I am sitting here at 9pm ish – I’ve taken my drugs early, knowing I need to be up for a work meeting tomorrow at 9:30am – when there is a drug controlling your life any sort of deadline or appointment becomes a challenge, particularly early ones. 9:30am isn’t even early, but I know in the morning, I will feel ‘rough’. I still take the drug because my mind, my brain, forces me too. As mentioned before, I have no control, it controls me. It constantly puts you into a feeling of dread and drains your motivation. It’s no wonder most addicts cannot hold down a job, relationship or any sort of real life.
I had just pulled my bed covers back to discover a chocolate stain inside, it made me laugh a bit because it took me back to a few weeks back when I was at my local drug and alcohol service ‘Together EPD‘. Me and one of the volunteers, Dave, were chatting and comparing what we had woken up to some mornings, after a while into the night you’ll know if you are addicted to drugs that you end up ‘binge eating’ or going to the fridge without realising – I don’t remember having any chocolate last night, but clearly I did.

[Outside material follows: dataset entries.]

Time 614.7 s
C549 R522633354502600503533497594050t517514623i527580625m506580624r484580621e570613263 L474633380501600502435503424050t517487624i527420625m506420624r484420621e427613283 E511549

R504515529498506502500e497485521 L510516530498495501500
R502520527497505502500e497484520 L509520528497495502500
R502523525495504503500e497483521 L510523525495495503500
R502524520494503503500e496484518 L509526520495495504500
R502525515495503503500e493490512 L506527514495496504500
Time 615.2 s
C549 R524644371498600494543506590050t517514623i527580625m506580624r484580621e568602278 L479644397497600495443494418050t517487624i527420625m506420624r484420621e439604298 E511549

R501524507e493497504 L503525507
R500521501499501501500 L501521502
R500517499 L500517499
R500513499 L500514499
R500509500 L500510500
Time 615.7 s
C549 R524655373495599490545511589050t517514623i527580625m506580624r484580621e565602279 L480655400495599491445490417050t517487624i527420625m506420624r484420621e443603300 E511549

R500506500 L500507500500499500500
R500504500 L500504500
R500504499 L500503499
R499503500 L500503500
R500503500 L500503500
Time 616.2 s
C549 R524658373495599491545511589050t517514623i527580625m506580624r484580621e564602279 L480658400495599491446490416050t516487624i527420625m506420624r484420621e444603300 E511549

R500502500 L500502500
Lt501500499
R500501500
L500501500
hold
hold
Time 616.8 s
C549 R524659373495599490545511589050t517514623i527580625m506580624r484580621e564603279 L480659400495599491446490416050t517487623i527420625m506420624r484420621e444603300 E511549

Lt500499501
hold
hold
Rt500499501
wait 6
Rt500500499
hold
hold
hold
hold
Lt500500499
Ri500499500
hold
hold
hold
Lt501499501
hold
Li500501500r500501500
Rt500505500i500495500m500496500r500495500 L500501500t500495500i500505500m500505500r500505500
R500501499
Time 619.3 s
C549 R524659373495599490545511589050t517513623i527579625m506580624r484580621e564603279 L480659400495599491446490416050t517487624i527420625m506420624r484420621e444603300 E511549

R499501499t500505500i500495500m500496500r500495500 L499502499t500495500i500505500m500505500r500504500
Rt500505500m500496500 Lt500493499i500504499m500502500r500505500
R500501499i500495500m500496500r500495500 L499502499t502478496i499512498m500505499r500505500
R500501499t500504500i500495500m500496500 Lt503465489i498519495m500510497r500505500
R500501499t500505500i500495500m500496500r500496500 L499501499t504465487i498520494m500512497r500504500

I have found myself having a bit of a dodgy stomach for the past couple days, I’m not sure if it’s down to the anxiety that in 10-days I will be entering rehab and my best friend ‘diazepam’ (and alcohol) won’t be part of my life anymore, or if it’s a side effect of dropping my dose slightly – I have been slowing tapering my drug usage over the past couple months.
Tomorrow I am going to start thinking what I will need for a 28-day stay in rehab, maybe my next post will be some sort of ‘packing list’. I am trying to think of the travelling part as a holiday, in order to make it less of a strange situation in my head.
“No matter how great the talent or efforts, some things just take time. You can’t produce a baby in one month by getting nine women pregnant.”